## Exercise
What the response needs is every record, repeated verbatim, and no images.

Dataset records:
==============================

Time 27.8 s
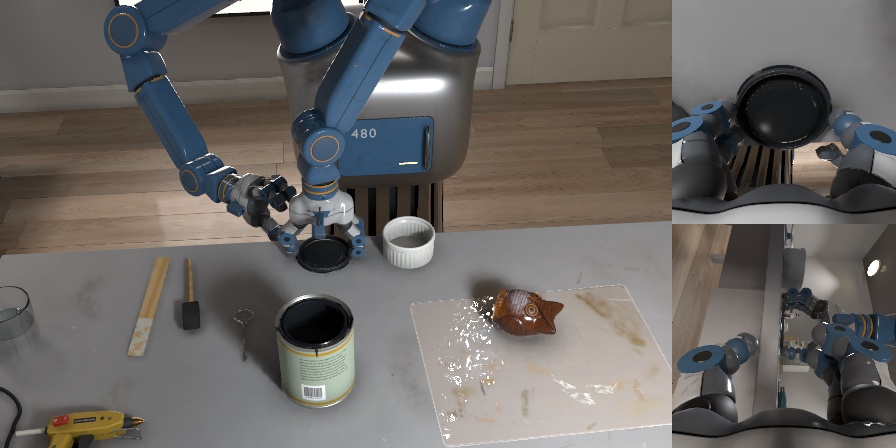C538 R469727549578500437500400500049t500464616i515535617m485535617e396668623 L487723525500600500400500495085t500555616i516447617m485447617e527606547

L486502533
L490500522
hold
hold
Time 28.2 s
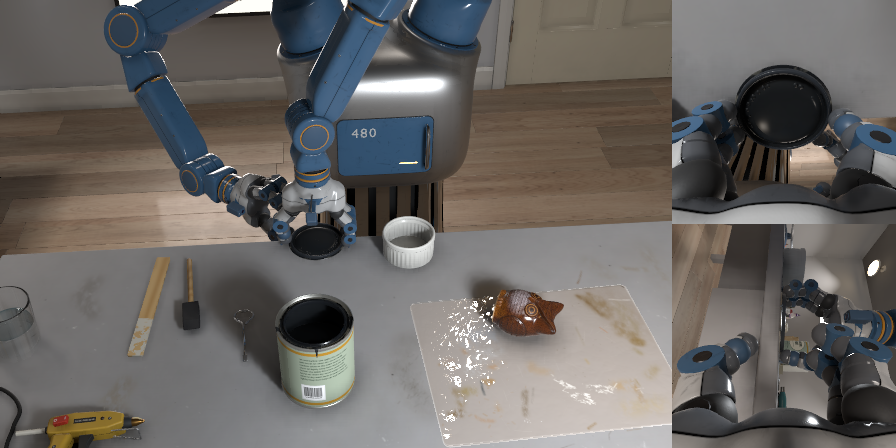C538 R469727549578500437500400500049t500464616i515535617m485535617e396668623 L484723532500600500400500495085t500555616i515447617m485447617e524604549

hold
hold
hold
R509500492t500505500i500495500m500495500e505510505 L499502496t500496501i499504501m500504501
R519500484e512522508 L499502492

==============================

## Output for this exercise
Time 27.8 s
C538 R469727549578500437500400500049t500464616i515535617m485535617e396668623 L487723525500600500400500495085t500555616i516447617m485447617e527606547

L486502533
L490500522
hold
hold
Time 28.2 s
C538 R469727549578500437500400500049t500464616i515535617m485535617e396668623 L484723532500600500400500495085t500555616i515447617m485447617e524604549

hold
hold
hold
R509500492t500505500i500495500m500495500e505510505 L499502496t500496501i499504501m500504501
R519500484e512522508 L499502492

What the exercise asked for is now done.